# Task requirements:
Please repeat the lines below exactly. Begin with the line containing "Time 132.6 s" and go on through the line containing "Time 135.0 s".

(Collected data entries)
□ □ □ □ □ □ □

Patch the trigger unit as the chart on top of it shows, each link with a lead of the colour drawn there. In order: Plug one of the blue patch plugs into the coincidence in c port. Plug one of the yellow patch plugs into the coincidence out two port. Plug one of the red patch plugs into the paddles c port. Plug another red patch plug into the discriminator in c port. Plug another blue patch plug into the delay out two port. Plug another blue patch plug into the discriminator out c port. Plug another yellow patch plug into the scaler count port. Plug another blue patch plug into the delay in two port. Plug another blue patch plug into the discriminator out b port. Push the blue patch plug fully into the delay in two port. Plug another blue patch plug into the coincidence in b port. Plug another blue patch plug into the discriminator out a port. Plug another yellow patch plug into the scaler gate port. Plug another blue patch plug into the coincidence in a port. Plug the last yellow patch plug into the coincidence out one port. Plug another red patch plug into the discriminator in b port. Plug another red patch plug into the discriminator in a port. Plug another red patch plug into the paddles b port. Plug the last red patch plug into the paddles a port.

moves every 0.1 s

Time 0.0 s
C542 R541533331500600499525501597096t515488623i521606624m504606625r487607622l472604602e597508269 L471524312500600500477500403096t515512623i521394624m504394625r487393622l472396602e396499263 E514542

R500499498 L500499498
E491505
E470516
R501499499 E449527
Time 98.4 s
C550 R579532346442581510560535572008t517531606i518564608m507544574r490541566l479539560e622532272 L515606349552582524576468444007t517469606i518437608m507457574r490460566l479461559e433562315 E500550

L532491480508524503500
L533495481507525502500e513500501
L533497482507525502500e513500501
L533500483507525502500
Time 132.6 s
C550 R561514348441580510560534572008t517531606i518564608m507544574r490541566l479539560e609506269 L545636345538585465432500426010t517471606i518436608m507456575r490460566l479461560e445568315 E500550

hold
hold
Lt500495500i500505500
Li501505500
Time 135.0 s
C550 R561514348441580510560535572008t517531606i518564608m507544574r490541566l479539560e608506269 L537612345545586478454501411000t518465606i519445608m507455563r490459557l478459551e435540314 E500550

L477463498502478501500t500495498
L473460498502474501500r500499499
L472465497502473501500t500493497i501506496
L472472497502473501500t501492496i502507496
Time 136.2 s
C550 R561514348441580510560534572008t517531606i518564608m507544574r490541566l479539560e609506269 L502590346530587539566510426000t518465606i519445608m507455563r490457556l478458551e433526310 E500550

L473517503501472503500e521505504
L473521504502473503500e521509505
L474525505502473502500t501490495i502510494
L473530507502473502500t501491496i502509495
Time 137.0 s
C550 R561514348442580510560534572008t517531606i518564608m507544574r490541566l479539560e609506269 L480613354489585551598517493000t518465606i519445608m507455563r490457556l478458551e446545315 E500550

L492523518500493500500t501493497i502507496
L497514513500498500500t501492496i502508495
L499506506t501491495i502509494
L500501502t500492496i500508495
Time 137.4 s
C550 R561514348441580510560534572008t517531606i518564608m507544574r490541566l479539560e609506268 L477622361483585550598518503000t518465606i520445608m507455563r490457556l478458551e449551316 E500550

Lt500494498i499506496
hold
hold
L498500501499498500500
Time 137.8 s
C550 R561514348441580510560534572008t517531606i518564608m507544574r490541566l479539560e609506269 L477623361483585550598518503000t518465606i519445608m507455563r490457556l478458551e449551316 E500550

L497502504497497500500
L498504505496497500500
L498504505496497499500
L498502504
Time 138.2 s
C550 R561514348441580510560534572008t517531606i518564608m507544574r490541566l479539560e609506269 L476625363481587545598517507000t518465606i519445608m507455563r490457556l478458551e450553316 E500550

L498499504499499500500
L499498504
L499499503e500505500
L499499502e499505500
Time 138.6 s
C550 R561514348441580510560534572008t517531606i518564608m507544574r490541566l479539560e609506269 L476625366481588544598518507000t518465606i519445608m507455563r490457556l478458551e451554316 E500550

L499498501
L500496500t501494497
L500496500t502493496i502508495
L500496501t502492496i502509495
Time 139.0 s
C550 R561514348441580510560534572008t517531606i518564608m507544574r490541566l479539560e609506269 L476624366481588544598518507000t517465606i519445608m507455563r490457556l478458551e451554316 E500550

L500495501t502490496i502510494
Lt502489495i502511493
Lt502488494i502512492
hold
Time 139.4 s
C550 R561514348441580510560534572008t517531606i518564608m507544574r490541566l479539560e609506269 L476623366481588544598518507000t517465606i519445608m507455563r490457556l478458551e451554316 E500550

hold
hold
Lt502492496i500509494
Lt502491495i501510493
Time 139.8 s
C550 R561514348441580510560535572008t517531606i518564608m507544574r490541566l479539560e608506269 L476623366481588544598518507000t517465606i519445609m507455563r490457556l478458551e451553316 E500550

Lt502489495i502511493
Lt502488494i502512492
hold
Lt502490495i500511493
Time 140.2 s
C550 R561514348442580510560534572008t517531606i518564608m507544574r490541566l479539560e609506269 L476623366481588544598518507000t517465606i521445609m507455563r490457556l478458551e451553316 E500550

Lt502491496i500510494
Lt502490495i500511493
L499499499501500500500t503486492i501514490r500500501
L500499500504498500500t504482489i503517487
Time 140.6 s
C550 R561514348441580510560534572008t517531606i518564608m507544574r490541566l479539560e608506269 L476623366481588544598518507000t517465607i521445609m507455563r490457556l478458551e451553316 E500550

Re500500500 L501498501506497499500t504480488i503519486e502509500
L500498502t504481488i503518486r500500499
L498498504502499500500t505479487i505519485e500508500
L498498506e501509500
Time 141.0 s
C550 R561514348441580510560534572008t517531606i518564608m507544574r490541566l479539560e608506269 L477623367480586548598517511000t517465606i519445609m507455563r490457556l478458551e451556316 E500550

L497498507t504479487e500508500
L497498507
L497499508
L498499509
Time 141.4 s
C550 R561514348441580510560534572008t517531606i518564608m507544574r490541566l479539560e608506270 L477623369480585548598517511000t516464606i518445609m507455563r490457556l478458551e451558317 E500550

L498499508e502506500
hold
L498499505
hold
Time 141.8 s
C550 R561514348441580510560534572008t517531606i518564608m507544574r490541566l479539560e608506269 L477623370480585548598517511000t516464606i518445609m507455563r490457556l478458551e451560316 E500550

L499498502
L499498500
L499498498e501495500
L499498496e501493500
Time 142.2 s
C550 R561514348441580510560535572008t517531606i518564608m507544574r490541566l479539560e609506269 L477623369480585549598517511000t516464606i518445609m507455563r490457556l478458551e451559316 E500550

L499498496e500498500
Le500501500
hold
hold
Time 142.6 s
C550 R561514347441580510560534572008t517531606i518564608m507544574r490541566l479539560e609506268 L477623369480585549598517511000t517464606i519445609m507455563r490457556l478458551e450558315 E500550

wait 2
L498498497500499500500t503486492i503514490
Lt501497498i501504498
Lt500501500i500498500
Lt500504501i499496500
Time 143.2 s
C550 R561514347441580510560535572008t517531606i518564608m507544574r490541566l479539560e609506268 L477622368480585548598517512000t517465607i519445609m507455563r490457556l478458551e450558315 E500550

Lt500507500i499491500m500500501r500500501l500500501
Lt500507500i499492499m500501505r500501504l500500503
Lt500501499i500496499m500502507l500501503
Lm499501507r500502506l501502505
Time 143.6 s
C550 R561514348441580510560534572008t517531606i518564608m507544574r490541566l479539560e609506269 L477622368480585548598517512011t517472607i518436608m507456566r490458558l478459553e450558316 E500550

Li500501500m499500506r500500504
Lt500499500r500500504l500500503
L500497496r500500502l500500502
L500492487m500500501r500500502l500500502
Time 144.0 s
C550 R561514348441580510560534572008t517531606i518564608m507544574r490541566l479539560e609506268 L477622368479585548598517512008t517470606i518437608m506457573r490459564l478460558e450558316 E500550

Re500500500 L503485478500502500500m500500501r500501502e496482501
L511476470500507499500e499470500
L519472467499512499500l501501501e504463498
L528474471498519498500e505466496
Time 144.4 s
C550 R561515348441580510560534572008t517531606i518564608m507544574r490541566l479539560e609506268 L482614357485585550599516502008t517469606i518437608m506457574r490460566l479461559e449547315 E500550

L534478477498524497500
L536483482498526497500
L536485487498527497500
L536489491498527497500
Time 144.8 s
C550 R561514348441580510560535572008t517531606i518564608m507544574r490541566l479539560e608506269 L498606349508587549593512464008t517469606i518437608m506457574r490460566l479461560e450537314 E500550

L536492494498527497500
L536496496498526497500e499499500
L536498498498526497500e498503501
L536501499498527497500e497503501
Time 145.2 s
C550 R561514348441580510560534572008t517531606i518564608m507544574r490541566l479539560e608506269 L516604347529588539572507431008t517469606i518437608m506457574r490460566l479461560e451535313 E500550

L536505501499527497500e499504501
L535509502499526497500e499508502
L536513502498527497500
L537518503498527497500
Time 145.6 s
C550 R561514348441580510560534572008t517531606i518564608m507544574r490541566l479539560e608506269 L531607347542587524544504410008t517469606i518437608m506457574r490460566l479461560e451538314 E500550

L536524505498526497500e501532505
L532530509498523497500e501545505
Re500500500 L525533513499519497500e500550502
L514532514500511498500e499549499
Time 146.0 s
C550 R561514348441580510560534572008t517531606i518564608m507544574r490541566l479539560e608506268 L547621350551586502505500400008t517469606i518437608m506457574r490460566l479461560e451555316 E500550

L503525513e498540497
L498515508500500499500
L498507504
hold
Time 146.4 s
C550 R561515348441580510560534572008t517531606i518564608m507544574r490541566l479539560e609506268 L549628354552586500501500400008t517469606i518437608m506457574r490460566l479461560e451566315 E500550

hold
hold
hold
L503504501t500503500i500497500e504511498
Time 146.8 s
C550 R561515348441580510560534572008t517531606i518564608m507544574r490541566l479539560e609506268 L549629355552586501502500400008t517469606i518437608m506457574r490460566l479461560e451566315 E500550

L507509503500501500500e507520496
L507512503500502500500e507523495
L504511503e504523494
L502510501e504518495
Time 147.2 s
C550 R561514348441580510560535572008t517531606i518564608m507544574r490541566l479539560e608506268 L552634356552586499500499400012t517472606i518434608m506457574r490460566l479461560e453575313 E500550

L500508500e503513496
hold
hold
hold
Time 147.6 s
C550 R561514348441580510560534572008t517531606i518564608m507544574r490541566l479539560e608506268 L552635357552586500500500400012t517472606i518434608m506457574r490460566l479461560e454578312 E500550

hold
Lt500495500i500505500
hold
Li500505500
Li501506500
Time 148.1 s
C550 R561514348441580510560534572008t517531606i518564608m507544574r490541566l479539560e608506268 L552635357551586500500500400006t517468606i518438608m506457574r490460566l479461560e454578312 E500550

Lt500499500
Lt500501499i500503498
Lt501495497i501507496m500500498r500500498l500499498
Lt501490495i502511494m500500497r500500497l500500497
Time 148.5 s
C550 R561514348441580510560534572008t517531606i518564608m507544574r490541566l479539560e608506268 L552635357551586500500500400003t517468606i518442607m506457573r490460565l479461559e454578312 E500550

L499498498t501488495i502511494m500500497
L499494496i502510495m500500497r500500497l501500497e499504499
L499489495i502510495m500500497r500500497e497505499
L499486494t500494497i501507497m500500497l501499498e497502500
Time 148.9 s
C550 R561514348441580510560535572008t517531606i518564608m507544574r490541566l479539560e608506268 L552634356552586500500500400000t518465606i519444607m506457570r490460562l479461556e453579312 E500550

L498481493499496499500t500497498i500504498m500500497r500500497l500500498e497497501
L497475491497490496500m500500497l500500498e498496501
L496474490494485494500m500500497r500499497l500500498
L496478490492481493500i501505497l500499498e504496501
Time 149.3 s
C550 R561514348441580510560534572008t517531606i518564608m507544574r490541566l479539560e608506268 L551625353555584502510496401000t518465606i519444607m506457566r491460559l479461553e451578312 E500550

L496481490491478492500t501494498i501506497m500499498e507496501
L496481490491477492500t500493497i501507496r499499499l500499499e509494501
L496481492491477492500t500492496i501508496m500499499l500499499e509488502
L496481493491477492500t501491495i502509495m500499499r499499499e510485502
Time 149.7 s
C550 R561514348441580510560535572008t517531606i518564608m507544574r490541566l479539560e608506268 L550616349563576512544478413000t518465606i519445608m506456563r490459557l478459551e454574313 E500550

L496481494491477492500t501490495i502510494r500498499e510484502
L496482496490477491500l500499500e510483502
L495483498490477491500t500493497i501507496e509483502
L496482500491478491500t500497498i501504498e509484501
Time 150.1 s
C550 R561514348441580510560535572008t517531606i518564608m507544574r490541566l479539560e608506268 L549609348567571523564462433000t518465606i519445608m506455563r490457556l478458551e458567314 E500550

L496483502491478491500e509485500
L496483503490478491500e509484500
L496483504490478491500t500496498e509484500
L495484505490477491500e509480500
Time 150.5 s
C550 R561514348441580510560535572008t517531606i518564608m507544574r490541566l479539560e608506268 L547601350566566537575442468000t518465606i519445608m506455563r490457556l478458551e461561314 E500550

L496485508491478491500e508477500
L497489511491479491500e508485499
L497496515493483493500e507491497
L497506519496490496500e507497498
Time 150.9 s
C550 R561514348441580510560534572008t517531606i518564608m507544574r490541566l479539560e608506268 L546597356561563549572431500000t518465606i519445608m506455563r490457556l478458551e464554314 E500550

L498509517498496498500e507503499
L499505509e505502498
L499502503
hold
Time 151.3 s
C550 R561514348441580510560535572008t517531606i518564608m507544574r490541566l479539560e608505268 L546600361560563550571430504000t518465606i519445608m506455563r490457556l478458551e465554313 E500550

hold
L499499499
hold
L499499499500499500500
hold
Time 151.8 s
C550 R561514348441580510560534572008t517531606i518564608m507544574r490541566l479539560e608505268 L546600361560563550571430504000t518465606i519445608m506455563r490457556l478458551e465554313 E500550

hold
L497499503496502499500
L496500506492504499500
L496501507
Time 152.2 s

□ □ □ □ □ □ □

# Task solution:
Time 132.6 s
C550 R561514348441580510560534572008t517531606i518564608m507544574r490541566l479539560e609506269 L545636345538585465432500426010t517471606i518436608m507456575r490460566l479461560e445568315 E500550

hold
hold
Lt500495500i500505500
Li501505500
Time 135.0 s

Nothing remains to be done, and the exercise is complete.